The Value of Balanced Criticism

How often do you go into some sort of 1:1 with your management, and all of the feedback regarding your performance is positive?


I’d imagine if you’re fairly competent at your job and mesh well with your team mates then this is a fairly common occurrence. I can’t remember the last time I received anything other than positive feedback. Honestly, if you are in this situation and reading this you can probably relate — but this is a very large annoyance. No doubt, it’s also a first world problem.

But why is this annoying? Don’t people like positive feedback?

Sure. Everyone likes well-deserved kudos from time to time. But when the feedback is always positive, how should your growth be directed? I’d imagine that your employer might have ideas for how your ability should grow and how it could be used. What better external resource than your employer to tell you where you are strong and where you are weak?

“Never to suffer would never to have been blessed.”
— Edgar Allan Poe

Without this sort of critical feedback, these 1:1 reviews quickly lose their value for high performers. Positive feedback becomes noise when all feedback is positive.

It is the contrast between positive and negative feedback that provides value to both. Let’s look at two extremes:

  1. All feedback is negative.In this case, the employee will end up feeling as though they can’t do anything correctly. Everything they do is being picked apart.
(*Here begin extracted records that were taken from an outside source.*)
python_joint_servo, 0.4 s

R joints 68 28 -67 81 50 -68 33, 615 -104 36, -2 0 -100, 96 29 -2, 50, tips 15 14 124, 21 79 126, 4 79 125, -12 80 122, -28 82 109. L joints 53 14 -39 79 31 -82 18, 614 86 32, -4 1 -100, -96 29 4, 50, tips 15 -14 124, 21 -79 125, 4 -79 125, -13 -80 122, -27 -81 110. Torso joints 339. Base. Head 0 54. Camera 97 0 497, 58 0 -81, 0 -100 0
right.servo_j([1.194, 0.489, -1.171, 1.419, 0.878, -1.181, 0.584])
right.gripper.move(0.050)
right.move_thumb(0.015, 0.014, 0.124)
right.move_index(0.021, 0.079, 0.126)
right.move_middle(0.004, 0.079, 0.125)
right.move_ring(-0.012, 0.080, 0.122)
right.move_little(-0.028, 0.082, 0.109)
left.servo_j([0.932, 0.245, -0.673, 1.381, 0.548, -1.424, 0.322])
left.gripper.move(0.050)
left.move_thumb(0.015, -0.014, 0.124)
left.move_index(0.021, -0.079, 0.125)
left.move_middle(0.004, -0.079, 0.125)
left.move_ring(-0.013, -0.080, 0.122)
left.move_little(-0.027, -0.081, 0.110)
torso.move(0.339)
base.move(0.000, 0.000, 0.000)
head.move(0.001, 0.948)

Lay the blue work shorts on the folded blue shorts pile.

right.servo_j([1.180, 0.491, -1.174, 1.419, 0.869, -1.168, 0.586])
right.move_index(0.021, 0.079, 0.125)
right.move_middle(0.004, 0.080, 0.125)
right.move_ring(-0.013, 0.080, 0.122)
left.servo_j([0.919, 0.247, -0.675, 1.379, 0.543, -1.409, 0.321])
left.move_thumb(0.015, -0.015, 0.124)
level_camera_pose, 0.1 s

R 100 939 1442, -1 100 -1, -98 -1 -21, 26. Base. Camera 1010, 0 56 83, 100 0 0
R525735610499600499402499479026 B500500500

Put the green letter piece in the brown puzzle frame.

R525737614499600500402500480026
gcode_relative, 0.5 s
Their hard work and effort is not being noticed or is being ignored.

    The employee eventually grows to be resentful of their employer and wonders if they need to start looking for a new job.

  2. All feedback is positive.In this case, the employee ends up feeling as if no one is looking at their work with a critical eye. The employer must not think they are able to grow and they must already be at the peak of their potential.
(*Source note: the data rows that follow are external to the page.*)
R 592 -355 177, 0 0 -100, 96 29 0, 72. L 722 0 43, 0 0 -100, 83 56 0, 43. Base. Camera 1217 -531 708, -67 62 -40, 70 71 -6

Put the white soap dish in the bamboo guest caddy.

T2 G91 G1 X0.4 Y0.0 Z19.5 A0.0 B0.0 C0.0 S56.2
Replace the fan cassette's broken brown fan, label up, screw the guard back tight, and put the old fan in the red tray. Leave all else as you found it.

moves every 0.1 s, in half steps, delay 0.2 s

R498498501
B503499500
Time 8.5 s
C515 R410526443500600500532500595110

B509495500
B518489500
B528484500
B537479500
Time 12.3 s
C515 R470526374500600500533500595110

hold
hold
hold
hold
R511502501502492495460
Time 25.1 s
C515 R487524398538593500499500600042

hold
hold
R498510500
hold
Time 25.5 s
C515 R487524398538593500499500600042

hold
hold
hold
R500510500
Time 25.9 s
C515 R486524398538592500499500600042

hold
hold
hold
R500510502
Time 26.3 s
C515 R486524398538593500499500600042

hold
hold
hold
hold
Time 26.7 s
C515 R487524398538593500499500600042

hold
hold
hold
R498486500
    The employee starts to wonder if they need to look for a more challenging position.

    If the employee does not decide to look for another job then they may become complacent or stop growing altogether.

Clearly neither of these case are desired.

“What good is the warmth of summer, without the cold of winter to give it sweetness.”
— John Steinbeck

Isn’t negative criticism harder to find in software development?

Maybe. It could be difficult for managers without their fingers in the code to be aware of areas where you need to improve. In this case it is important for the manager to be following up with coworkers or targeting other areas. They should be checking provided estimates as well. Missed estimates may be indicative of gaps in ability, or simply in an employee’s ability to estimate — both of which are areas where criticism can be provided.

If you are aware of upcoming projects or work in other areas then you should ask the employee about their knowledge in these areas and suggest they grow there if other growth areas do not seem applicable. If there are truly no avenues for growth for an employee then it seems likely they are in the wrong position.

So what can you take away from this? If you want happy, engaged, competent employees — provide both negative and positive feedback.

The absolute worst case scenario is when an employee only receives positive criticism during regular 1:1 reviews, and then receives negative criticism during an annual performance review. I’ve been in this case multiple times and it has always made me want to find new work.